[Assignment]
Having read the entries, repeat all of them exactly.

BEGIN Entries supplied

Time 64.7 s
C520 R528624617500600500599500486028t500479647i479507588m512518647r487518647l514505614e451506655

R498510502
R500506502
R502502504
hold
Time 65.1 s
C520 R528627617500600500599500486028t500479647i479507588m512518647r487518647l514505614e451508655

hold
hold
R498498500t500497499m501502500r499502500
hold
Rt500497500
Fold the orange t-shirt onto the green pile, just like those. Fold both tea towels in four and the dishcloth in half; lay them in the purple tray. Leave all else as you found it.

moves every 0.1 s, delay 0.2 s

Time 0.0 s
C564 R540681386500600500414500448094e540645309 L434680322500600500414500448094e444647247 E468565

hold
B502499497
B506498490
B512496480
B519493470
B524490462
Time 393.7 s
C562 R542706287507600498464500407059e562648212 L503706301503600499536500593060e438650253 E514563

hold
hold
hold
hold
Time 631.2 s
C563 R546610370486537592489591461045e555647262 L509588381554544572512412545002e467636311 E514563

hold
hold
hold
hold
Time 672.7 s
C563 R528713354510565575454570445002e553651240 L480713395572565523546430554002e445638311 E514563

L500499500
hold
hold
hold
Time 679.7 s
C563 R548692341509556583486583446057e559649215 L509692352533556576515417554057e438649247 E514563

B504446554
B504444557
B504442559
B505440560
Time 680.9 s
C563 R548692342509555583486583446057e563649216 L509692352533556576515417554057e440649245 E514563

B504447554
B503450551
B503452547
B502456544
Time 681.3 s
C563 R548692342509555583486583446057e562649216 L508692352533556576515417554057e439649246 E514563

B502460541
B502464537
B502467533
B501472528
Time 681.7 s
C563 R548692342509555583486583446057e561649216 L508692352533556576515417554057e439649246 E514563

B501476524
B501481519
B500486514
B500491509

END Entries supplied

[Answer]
Time 64.7 s
C520 R528624617500600500599500486028t500479647i479507588m512518647r487518647l514505614e451506655

R498510502
R500506502
R502502504
hold
Time 65.1 s
C520 R528627617500600500599500486028t500479647i479507588m512518647r487518647l514505614e451508655

hold
hold
R498498500t500497499m501502500r499502500
hold
Rt500497500
Fold the orange t-shirt onto the green pile, just like those. Fold both tea towels in four and the dishcloth in half; lay them in the purple tray. Leave all else as you found it.

moves every 0.1 s, delay 0.2 s

Time 0.0 s
C564 R540681386500600500414500448094e540645309 L434680322500600500414500448094e444647247 E468565

hold
B502499497
B506498490
B512496480
B519493470
B524490462
Time 393.7 s
C562 R542706287507600498464500407059e562648212 L503706301503600499536500593060e438650253 E514563

hold
hold
hold
hold
Time 631.2 s
C563 R546610370486537592489591461045e555647262 L509588381554544572512412545002e467636311 E514563

hold
hold
hold
hold
Time 672.7 s
C563 R528713354510565575454570445002e553651240 L480713395572565523546430554002e445638311 E514563

L500499500
hold
hold
hold
Time 679.7 s
C563 R548692341509556583486583446057e559649215 L509692352533556576515417554057e438649247 E514563

B504446554
B504444557
B504442559
B505440560
Time 680.9 s
C563 R548692342509555583486583446057e563649216 L509692352533556576515417554057e440649245 E514563

B504447554
B503450551
B503452547
B502456544
Time 681.3 s
C563 R548692342509555583486583446057e562649216 L508692352533556576515417554057e439649246 E514563

B502460541
B502464537
B502467533
B501472528
Time 681.7 s
C563 R548692342509555583486583446057e561649216 L508692352533556576515417554057e439649246 E514563

B501476524
B501481519
B500486514
B500491509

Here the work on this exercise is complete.